US military presence in Syria is becoming increasingly complex

UNITED STATES (OBSERVATORY NEWS) — The equation of the US military presence in Syria is further complicated by the fact that operations are limited to a small area that is difficult to defend and focus on “protecting” the oil fields that legally belong to the Syrian state.

President Donald Trump has denounced “endless wars.” He decided on October 6 to withdraw 1,000 troops deployed in northeastern Syria to fight jihadists.

But a month later, the number of US troops remains roughly the same with the replacement of special forces that have left from the north with armored units in the Deir Ezzor area, where the main oil fields are located.

– Withdrawal doesn’t look like that.

The withdrawal from the border areas with Turkey “is continuing. Most of the equipment and personnel have been withdrawn from this area,” US Admiral William Byrne told a Pentagon press conference Thursday.

Byrne said Kurdish fighters in the SDF, who initially felt betrayed by the United States, had resumed cooperation with US forces.

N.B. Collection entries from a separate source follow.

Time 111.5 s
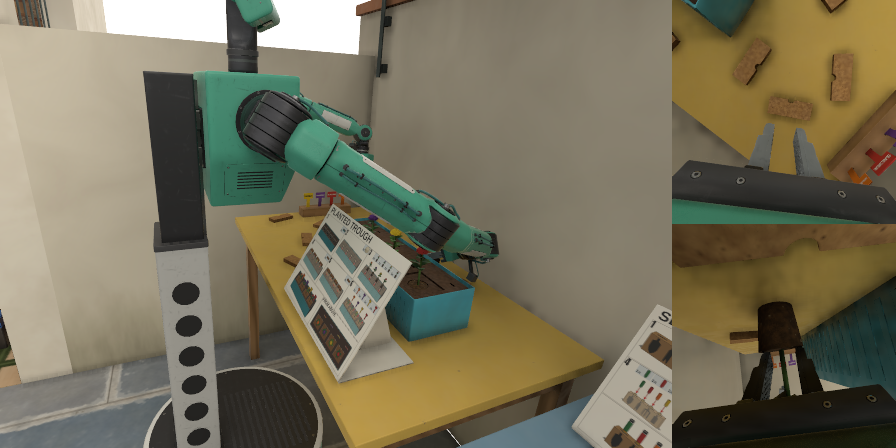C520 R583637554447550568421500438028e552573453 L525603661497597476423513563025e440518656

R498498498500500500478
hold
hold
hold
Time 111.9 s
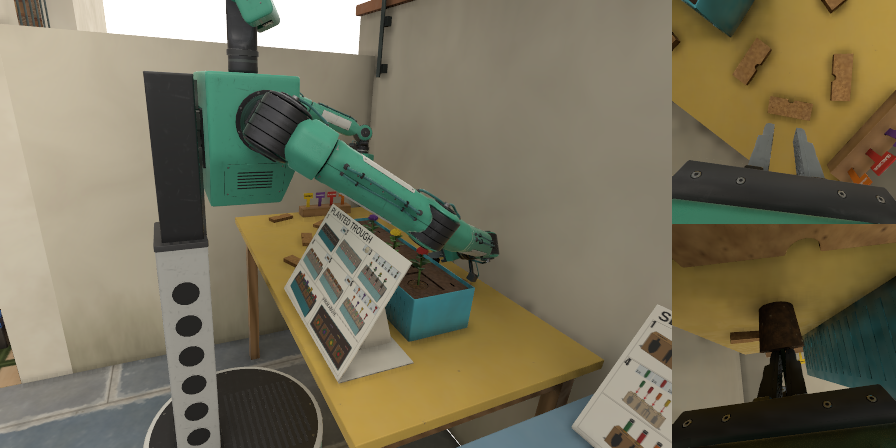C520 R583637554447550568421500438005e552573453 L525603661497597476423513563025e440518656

The Pentagon continues to provide them with weapons, he said.

Withdrawal is no longer possible. “We are determined to stay in the region,” Pentagon spokesman Jonathan Hoffman told a news conference.

He said US forces would remain in Syria “as long as necessary.”

While Trump asserts that the US military’s current task is to protect oil fields, Pentagon officials must alter that to assert that it is against jihadists, as a justification for US intervention in a foreign region against the will of its government.

“I will not say that the mission is to secure the oil fields. The task is to defeat ISIS. Securing the oil fields is a matter for this mission, and the goal is to prevent IS from taking advantage of the oil fields,” Byrne said.

“So it’s about denying ISIS access to it, as well as allowing the Kurds and the SDF to control the oil,” Hoffman said.

He said the aim was to “give the Kurds in the region, the SDF a source of income and the possibility of forming a force in their military campaign against IS.”

“It’s not a new task,” Hoffman said. “Everyone seems to think it has changed, but it’s not.”

-Serious mission-

While US forces once controlled the entire Syrian territory east of the Euphrates by protecting airspace and the natural boundaries of the river, the presence of Russian, Turkish and Syrian forces in the north opened a new front, explaining the dispatch of armored vehicles.

“There are two reasons, one using fast-moving vehicles, the other is protecting our troops. They are armored,” said Vice Admiral Byrne, noting that this option was due to “threats.”

After the attacks of September 11, 2001, Congress allowed the executive branch to carry out unlimited military operations against terrorism, and the Pentagon relied on this mandate to justify control of Syria’s oil fields.

“The United States is not benefiting from all this because the profits come from Syria’s democratic forces,” Hoffman said.